"Only too glad, and I'll tell the court-martial the whole story," answered Hector, going.

"Come back."

"Ah!"

"I said, 'consider yourself dismissed.' Don't come near me again, d'ye hear?"

"Where am I to go?"

"I'll arrange that, go." Hector went, leaving Bradford white and shaken, as he saw in his mind's eye his late A.D.C. hurrying from Mess to Mess, and stripping, as he went, all his new-born reputation from him. Like most mental visions, it was altogether baseless, for, whatever other faults Hector possessed, pettiness was not among the number, and despite his threat to reveal all at the court-martial, he would, nevertheless, had such taken place, kept scornfully silent on the subject.

Bradford, however, had little or no understanding of human nature or character, and consequently sat where he was for hours, fearing to go out lest he should read in men's faces the knowledge of his own undoing. At last, wearily rising, he moved across to the writing-table, and, sitting down, proceeded to indite a letter to Headquarters, in which he stated that, for purely personal reasons, he was desirous of changing his A.D.C., and asked that his present one might be transferred to a post elsewhere.

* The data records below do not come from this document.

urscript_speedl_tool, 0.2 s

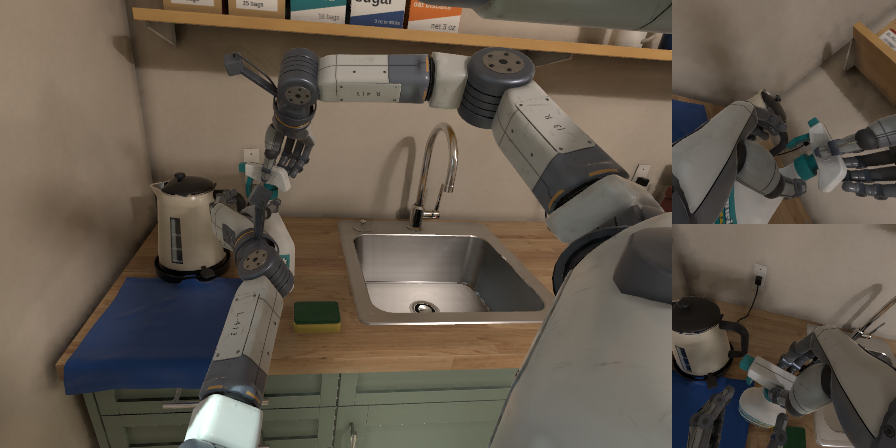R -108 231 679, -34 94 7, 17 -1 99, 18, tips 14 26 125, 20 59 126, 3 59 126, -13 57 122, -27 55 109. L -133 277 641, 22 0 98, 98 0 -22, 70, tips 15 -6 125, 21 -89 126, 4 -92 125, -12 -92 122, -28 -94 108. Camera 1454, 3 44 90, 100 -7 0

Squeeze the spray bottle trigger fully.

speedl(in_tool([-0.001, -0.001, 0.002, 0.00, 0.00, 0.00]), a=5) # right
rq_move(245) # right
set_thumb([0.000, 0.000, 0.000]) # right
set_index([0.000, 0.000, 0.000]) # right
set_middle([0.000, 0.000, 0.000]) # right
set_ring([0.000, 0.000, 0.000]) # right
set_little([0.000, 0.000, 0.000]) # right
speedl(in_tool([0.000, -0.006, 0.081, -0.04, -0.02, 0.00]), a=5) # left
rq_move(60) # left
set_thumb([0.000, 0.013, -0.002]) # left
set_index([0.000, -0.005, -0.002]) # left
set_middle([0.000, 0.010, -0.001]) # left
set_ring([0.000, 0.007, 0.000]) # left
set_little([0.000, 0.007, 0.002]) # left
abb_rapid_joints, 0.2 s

He suggested the Transport, an unpleasant smile on his face as he wrote, and having finished the letter sealed it, and summoned the orderly, whose face he watched narrowly as he handed him the document. With sinking heart, he noted a cloud on the man's face, the consequence, it may be observed, of a misunderstanding with Martha, the Mayor's parlour-maid.

The result of the letter was Hector's appointment as transport officer to a small column working in the Transvaal, and to that place he departed, after a short leave-taking with his late Chief, who wished him good luck in his new venture, and regretted that the arrival of a nephew from England necessitated Hector's removal. He also regretted any differences they might have had, and—and he hoped that—that ...

"I am not a gossip," answered Graeme coldly, "though you were good enough to accuse me of it once, nor am I small," and, ignoring the outstretched hand, he turned his back on his well-wisher.